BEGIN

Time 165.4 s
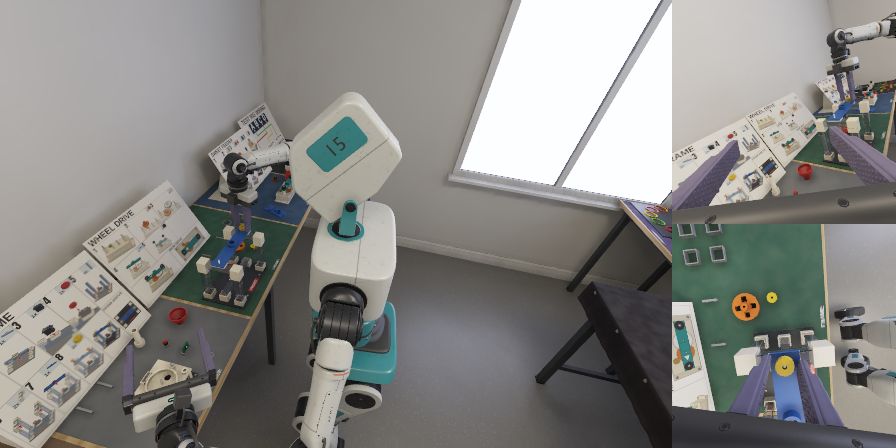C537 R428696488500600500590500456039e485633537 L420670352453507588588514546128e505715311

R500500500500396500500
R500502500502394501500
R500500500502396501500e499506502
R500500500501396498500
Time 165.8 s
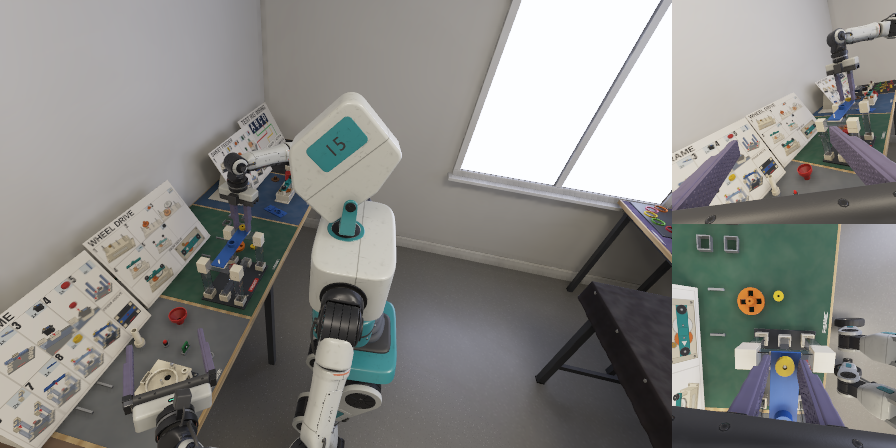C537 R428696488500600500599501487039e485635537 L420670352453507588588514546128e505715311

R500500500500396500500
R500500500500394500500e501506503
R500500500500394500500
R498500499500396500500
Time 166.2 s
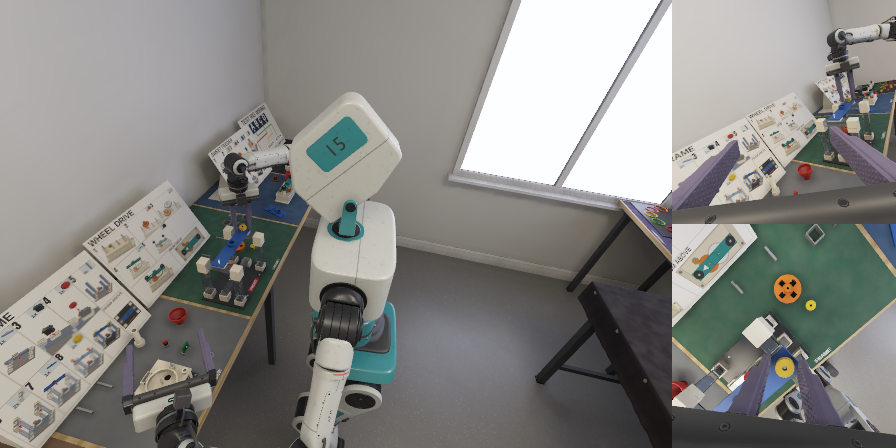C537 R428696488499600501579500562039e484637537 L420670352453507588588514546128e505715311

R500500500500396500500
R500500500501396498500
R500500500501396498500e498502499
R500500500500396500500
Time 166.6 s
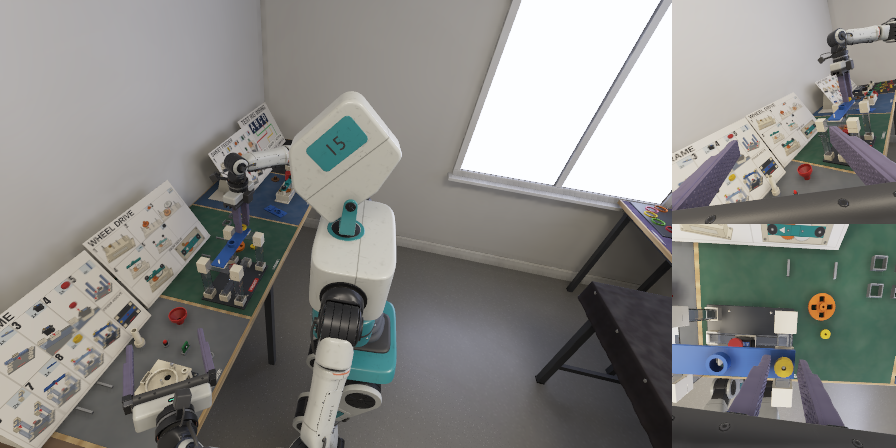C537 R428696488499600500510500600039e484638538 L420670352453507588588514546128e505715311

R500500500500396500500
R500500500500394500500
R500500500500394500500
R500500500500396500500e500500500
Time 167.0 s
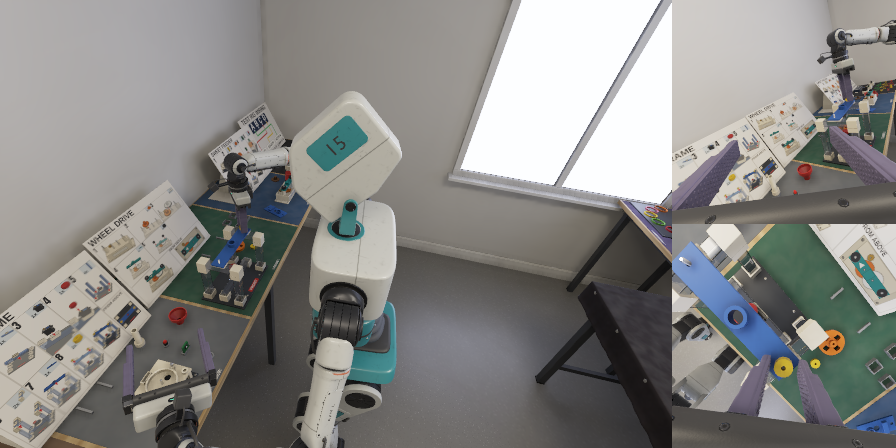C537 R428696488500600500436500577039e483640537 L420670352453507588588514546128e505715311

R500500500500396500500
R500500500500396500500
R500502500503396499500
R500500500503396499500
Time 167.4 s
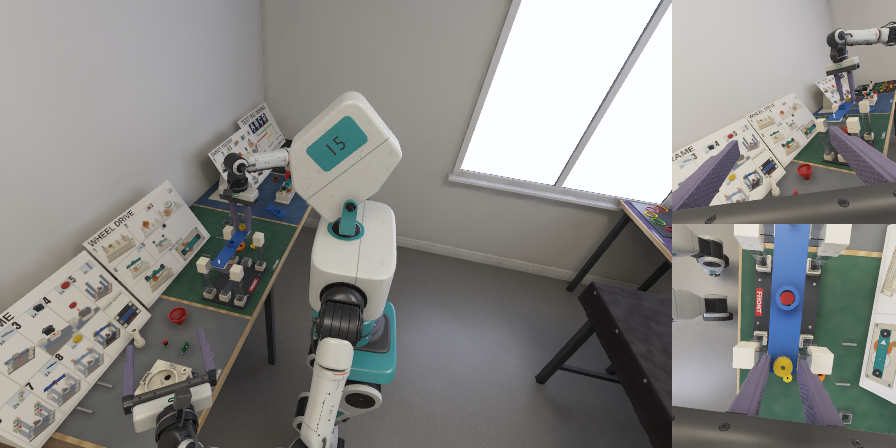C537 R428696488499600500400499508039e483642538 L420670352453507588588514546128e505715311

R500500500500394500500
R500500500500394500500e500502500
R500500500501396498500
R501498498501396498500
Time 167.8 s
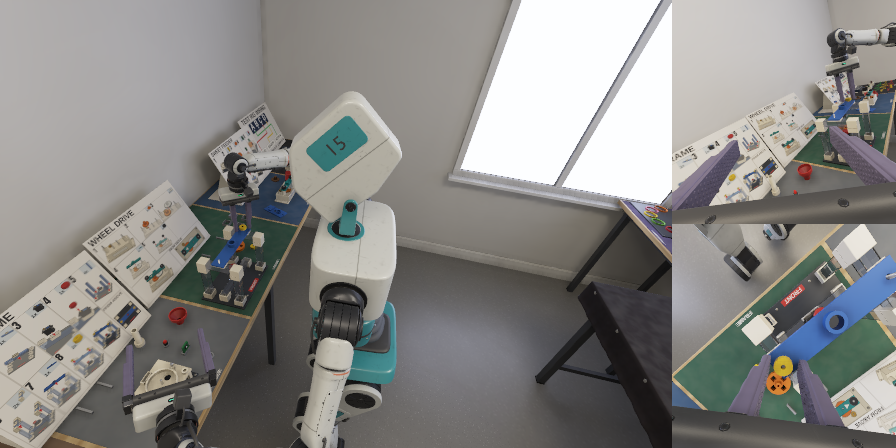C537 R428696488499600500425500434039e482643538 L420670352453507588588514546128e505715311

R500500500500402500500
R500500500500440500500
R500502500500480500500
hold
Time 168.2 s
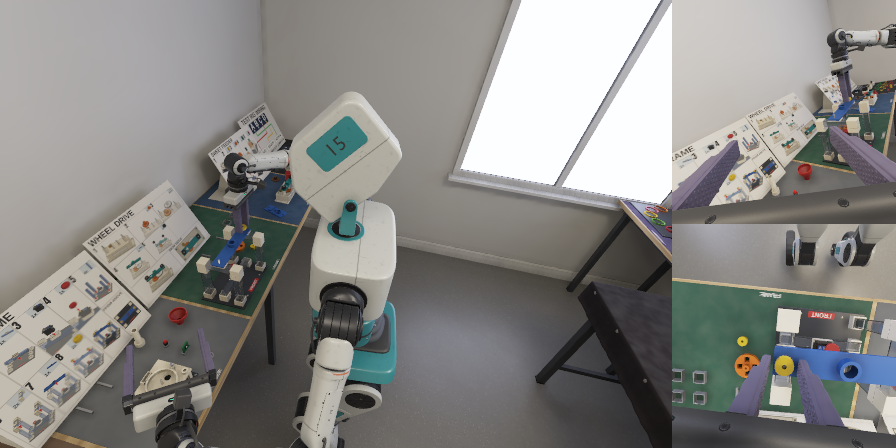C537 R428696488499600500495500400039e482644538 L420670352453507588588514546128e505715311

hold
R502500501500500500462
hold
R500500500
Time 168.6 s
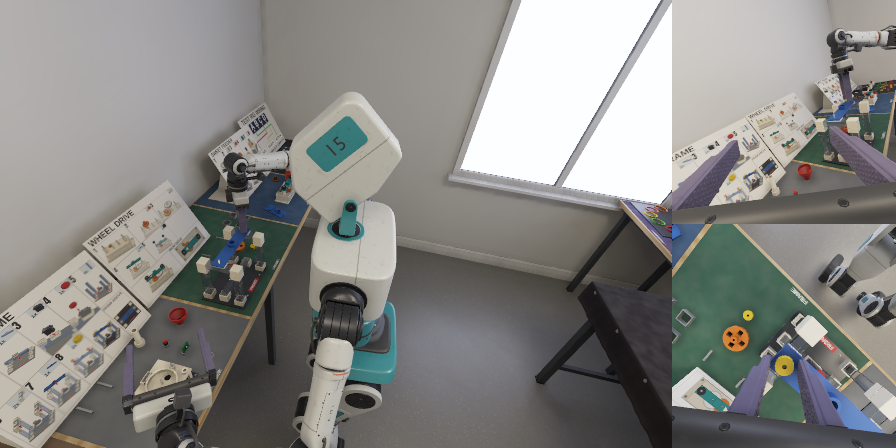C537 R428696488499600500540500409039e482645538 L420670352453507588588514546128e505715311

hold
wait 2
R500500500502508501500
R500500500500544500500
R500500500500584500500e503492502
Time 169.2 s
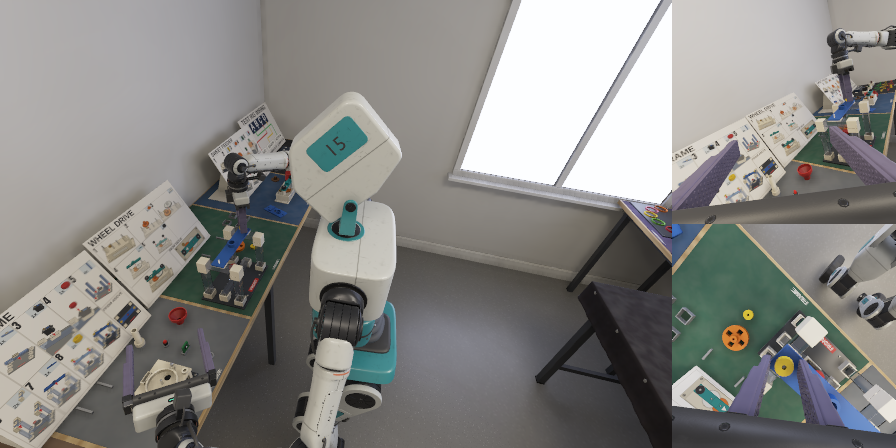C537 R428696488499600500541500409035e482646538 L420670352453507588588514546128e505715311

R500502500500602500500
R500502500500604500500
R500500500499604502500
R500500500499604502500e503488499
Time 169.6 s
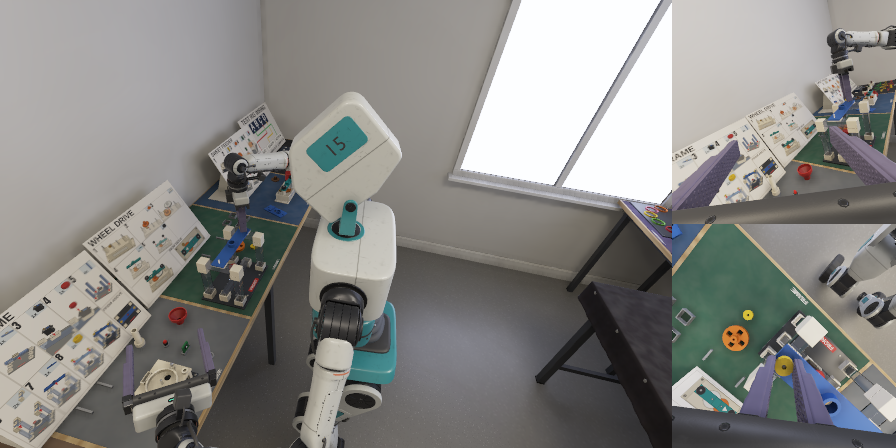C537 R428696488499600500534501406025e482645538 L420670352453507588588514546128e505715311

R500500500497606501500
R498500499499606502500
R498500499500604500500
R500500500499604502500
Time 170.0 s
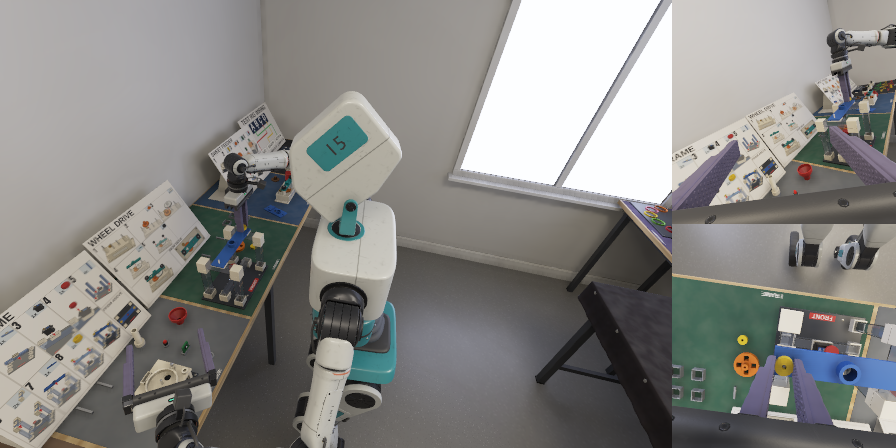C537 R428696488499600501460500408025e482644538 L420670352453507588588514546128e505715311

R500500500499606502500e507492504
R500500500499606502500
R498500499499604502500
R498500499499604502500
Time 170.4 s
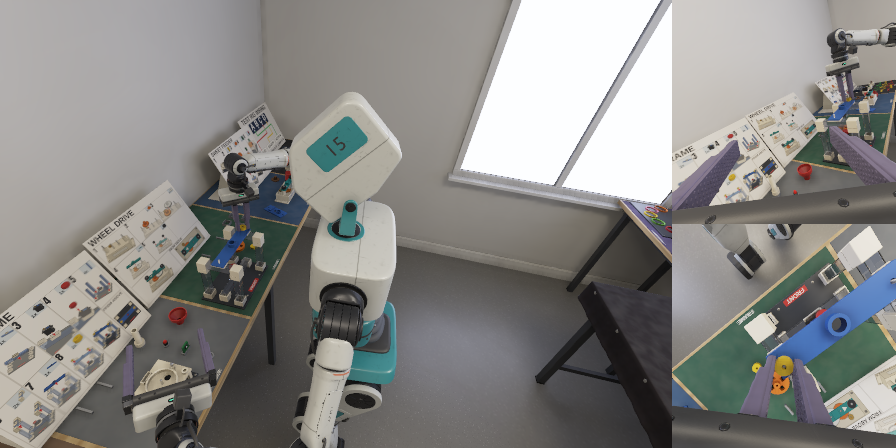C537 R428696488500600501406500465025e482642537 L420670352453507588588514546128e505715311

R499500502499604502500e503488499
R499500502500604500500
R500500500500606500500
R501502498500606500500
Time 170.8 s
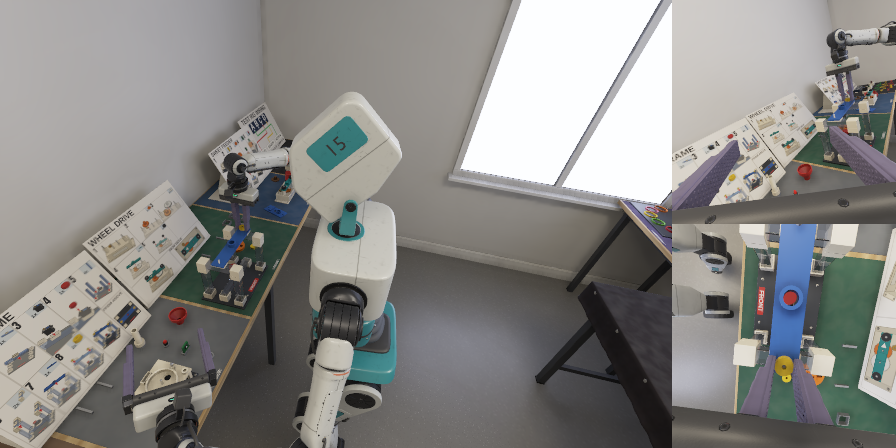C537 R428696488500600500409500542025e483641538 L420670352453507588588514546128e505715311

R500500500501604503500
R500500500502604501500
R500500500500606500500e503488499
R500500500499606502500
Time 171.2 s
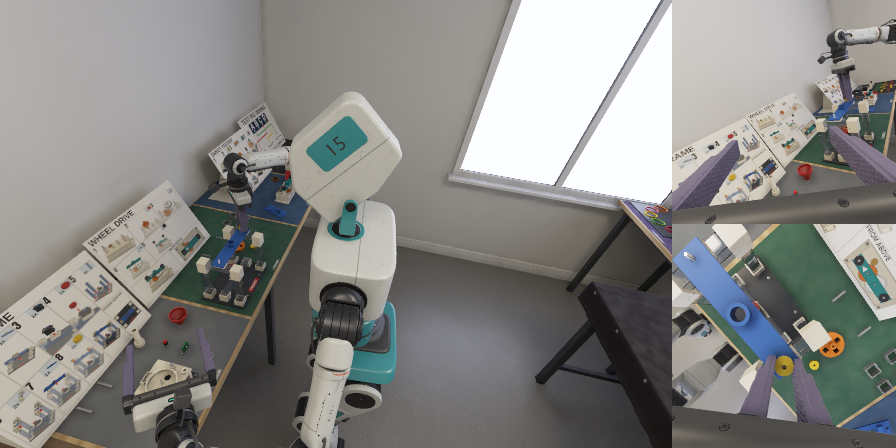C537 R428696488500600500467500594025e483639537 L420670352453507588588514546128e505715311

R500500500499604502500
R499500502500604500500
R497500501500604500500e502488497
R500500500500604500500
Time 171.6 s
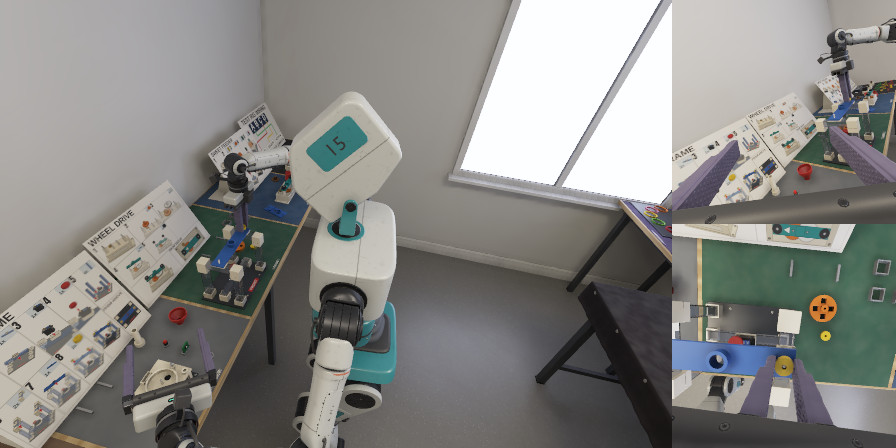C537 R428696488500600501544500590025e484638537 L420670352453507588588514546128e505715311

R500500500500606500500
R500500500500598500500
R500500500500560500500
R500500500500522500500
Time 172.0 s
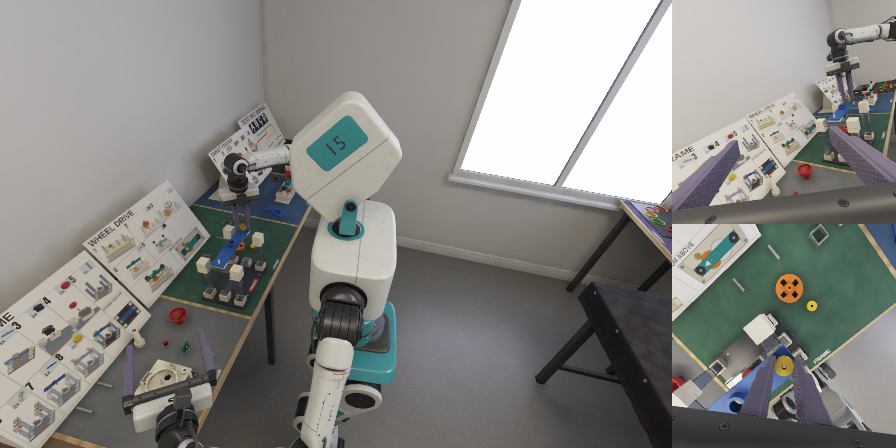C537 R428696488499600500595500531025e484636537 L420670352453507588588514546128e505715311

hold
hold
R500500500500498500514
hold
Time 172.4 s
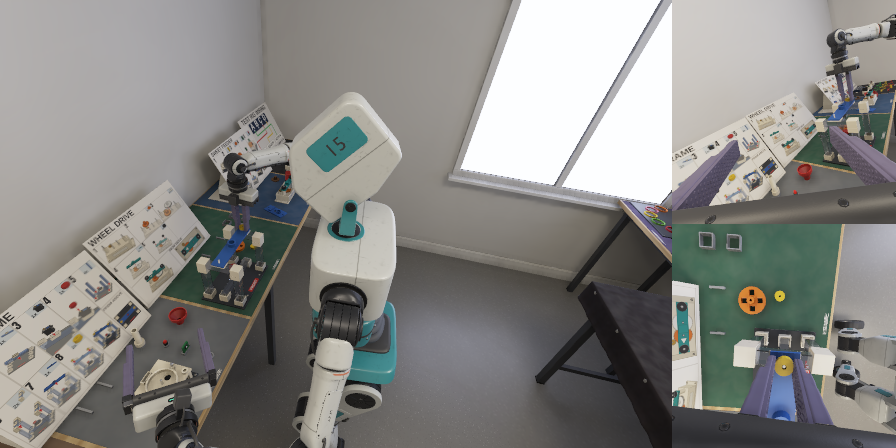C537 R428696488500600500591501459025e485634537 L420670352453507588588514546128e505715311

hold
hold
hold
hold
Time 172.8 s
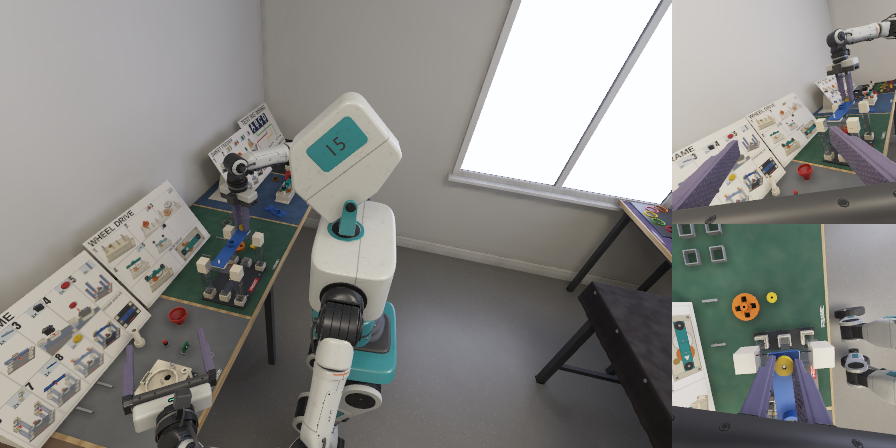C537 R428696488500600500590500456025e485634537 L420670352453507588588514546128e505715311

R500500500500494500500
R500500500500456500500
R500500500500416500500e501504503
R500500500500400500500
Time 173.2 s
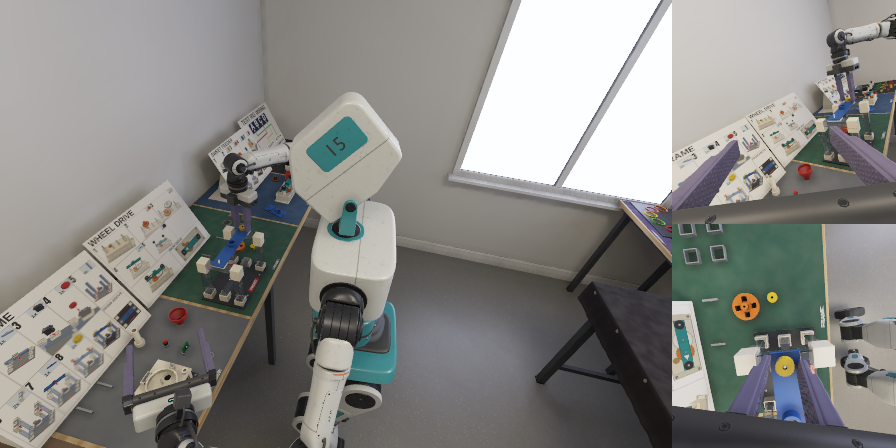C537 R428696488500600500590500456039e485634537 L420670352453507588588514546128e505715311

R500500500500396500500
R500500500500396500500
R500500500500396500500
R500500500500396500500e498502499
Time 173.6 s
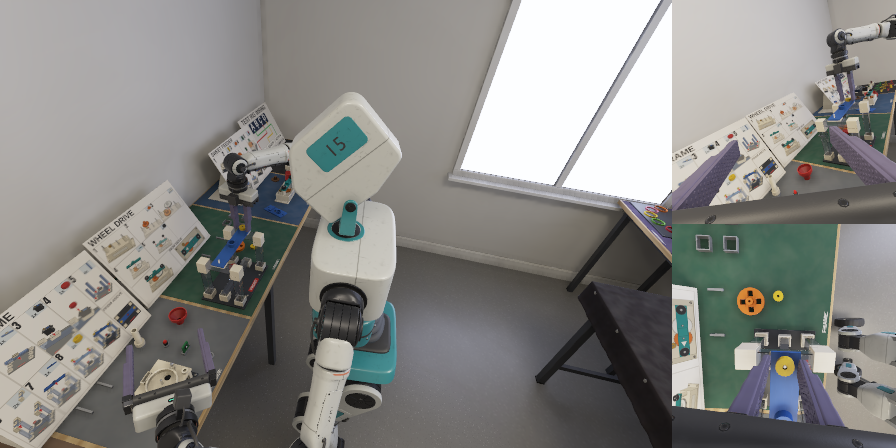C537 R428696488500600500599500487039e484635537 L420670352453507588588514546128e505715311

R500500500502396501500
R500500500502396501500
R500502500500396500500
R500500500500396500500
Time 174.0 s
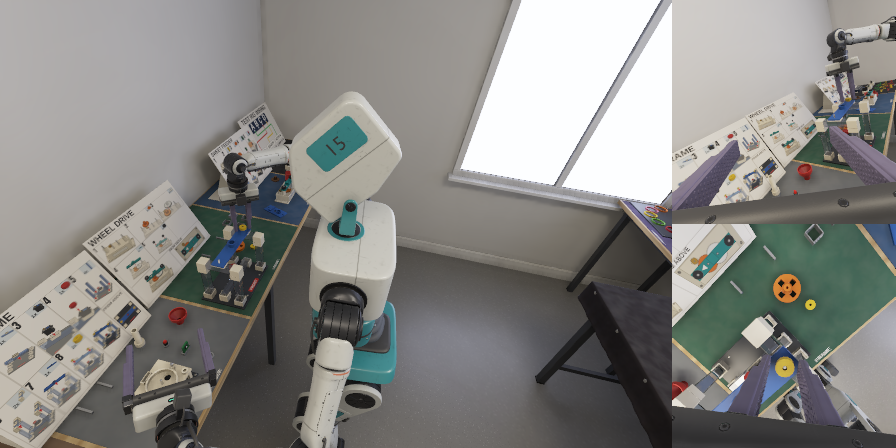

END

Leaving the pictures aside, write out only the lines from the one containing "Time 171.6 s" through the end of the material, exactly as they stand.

Time 171.6 s
C537 R428696488500600501544500590025e484638537 L420670352453507588588514546128e505715311

R500500500500606500500
R500500500500598500500
R500500500500560500500
R500500500500522500500
Time 172.0 s
C537 R428696488499600500595500531025e484636537 L420670352453507588588514546128e505715311

hold
hold
R500500500500498500514
hold
Time 172.4 s
C537 R428696488500600500591501459025e485634537 L420670352453507588588514546128e505715311

hold
hold
hold
hold
Time 172.8 s
C537 R428696488500600500590500456025e485634537 L420670352453507588588514546128e505715311

R500500500500494500500
R500500500500456500500
R500500500500416500500e501504503
R500500500500400500500
Time 173.2 s
C537 R428696488500600500590500456039e485634537 L420670352453507588588514546128e505715311

R500500500500396500500
R500500500500396500500
R500500500500396500500
R500500500500396500500e498502499
Time 173.6 s
C537 R428696488500600500599500487039e484635537 L420670352453507588588514546128e505715311

R500500500502396501500
R500500500502396501500
R500502500500396500500
R500500500500396500500
Time 174.0 s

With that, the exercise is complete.